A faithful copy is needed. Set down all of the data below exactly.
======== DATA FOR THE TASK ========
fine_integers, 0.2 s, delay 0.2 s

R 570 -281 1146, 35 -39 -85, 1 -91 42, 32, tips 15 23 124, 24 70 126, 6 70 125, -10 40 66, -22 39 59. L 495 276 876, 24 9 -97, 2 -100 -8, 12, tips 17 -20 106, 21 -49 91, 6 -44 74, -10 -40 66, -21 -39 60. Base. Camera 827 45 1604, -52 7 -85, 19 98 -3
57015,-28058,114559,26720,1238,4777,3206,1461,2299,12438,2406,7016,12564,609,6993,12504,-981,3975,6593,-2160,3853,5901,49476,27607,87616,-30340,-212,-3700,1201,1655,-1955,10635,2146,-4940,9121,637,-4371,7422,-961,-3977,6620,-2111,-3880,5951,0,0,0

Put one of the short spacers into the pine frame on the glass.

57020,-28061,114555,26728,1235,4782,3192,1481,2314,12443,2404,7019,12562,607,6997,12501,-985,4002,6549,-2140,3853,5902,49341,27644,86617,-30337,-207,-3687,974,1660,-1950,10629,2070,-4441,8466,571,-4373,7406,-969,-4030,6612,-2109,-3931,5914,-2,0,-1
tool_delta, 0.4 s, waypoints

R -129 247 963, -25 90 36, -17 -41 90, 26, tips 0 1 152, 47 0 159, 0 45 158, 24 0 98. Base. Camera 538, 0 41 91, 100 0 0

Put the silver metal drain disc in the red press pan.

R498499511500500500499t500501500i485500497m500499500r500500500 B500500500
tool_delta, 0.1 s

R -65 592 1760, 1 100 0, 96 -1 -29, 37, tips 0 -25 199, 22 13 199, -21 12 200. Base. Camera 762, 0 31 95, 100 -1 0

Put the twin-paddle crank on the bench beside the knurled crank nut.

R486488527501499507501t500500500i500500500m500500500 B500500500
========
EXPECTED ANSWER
fine_integers, 0.2 s, delay 0.2 s

R 570 -281 1146, 35 -39 -85, 1 -91 42, 32, tips 15 23 124, 24 70 126, 6 70 125, -10 40 66, -22 39 59. L 495 276 876, 24 9 -97, 2 -100 -8, 12, tips 17 -20 106, 21 -49 91, 6 -44 74, -10 -40 66, -21 -39 60. Base. Camera 827 45 1604, -52 7 -85, 19 98 -3
57015,-28058,114559,26720,1238,4777,3206,1461,2299,12438,2406,7016,12564,609,6993,12504,-981,3975,6593,-2160,3853,5901,49476,27607,87616,-30340,-212,-3700,1201,1655,-1955,10635,2146,-4940,9121,637,-4371,7422,-961,-3977,6620,-2111,-3880,5951,0,0,0

Put one of the short spacers into the pine frame on the glass.

57020,-28061,114555,26728,1235,4782,3192,1481,2314,12443,2404,7019,12562,607,6997,12501,-985,4002,6549,-2140,3853,5902,49341,27644,86617,-30337,-207,-3687,974,1660,-1950,10629,2070,-4441,8466,571,-4373,7406,-969,-4030,6612,-2109,-3931,5914,-2,0,-1
tool_delta, 0.4 s, waypoints

R -129 247 963, -25 90 36, -17 -41 90, 26, tips 0 1 152, 47 0 159, 0 45 158, 24 0 98. Base. Camera 538, 0 41 91, 100 0 0

Put the silver metal drain disc in the red press pan.

R498499511500500500499t500501500i485500497m500499500r500500500 B500500500
tool_delta, 0.1 s

R -65 592 1760, 1 100 0, 96 -1 -29, 37, tips 0 -25 199, 22 13 199, -21 12 200. Base. Camera 762, 0 31 95, 100 -1 0

Put the twin-paddle crank on the bench beside the knurled crank nut.

R486488527501499507501t500500500i500500500m500500500 B500500500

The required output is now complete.